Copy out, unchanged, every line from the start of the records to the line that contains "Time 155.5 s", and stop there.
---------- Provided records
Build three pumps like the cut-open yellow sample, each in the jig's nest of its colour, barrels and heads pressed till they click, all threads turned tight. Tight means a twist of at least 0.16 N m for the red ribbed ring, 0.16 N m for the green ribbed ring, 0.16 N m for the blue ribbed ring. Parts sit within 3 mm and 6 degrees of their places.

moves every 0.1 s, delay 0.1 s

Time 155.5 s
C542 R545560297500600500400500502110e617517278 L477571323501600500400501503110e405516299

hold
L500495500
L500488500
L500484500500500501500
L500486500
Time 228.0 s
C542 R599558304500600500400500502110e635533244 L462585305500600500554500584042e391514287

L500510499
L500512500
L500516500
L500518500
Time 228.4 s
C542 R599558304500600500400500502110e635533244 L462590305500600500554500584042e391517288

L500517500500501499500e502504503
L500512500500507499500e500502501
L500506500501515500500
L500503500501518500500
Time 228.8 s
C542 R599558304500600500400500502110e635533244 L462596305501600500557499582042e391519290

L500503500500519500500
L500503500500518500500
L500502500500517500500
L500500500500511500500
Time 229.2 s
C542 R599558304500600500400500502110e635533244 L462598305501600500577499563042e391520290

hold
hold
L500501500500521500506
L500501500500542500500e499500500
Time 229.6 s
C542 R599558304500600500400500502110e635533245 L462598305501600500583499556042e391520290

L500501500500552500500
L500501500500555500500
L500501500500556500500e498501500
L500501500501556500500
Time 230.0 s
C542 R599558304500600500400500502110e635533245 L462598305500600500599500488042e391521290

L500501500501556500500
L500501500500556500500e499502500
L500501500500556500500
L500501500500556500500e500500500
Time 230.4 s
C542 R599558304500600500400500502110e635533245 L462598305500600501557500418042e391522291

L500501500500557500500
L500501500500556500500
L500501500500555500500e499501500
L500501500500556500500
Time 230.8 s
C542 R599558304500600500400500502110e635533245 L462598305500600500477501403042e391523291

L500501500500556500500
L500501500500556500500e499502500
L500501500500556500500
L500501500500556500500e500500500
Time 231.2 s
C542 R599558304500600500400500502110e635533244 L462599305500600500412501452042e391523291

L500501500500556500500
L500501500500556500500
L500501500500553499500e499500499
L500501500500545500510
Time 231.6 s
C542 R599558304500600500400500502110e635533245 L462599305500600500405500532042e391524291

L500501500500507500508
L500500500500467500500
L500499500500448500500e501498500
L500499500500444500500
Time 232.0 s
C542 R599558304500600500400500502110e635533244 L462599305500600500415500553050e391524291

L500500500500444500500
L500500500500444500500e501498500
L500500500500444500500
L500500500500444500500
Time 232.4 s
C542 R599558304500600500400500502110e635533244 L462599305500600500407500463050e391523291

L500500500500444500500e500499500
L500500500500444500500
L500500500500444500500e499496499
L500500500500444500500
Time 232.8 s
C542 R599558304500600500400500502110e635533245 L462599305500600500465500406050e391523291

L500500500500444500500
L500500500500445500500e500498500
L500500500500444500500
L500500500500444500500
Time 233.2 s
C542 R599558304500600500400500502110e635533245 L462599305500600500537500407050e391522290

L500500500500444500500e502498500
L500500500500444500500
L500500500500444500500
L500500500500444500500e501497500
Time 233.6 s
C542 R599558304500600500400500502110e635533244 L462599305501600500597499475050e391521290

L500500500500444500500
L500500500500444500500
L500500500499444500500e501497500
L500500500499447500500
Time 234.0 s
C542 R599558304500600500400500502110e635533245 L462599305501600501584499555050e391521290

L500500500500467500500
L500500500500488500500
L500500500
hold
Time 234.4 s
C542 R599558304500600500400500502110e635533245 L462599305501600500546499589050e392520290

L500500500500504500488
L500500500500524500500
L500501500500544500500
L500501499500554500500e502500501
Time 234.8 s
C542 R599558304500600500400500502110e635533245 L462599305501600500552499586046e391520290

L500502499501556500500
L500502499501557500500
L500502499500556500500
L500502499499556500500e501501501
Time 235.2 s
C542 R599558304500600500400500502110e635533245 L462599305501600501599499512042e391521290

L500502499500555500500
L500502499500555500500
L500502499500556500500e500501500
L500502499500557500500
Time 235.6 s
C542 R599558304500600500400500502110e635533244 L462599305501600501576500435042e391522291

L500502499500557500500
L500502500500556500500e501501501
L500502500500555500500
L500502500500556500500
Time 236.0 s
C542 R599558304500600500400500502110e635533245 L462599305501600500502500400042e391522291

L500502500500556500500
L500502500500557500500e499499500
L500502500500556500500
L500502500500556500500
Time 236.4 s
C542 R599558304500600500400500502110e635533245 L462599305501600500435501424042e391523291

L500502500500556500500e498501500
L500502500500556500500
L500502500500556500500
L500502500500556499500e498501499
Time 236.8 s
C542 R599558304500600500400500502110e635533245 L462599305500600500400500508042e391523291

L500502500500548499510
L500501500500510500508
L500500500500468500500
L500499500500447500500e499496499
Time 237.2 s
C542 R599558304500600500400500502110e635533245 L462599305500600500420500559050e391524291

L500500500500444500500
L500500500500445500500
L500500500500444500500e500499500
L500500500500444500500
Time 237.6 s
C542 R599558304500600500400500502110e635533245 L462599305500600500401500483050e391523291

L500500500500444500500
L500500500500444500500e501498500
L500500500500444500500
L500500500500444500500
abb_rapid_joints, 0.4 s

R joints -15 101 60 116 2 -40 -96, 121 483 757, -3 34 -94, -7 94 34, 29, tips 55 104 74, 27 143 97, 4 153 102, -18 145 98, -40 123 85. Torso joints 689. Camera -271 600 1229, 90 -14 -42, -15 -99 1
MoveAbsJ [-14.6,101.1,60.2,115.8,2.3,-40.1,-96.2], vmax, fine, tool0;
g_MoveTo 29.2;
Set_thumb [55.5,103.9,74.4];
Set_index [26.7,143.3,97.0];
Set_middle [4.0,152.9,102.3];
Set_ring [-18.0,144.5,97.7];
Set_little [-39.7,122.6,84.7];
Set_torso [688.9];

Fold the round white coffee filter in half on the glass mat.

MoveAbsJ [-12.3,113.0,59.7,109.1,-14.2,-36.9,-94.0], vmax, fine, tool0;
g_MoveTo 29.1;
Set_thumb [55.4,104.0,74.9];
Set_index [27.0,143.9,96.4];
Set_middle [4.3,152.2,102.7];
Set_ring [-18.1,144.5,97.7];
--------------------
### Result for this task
Build three pumps like the cut-open yellow sample, each in the jig's nest of its colour, barrels and heads pressed till they click, all threads turned tight. Tight means a twist of at least 0.16 N m for the red ribbed ring, 0.16 N m for the green ribbed ring, 0.16 N m for the blue ribbed ring. Parts sit within 3 mm and 6 degrees of their places.

moves every 0.1 s, delay 0.1 s

Time 155.5 s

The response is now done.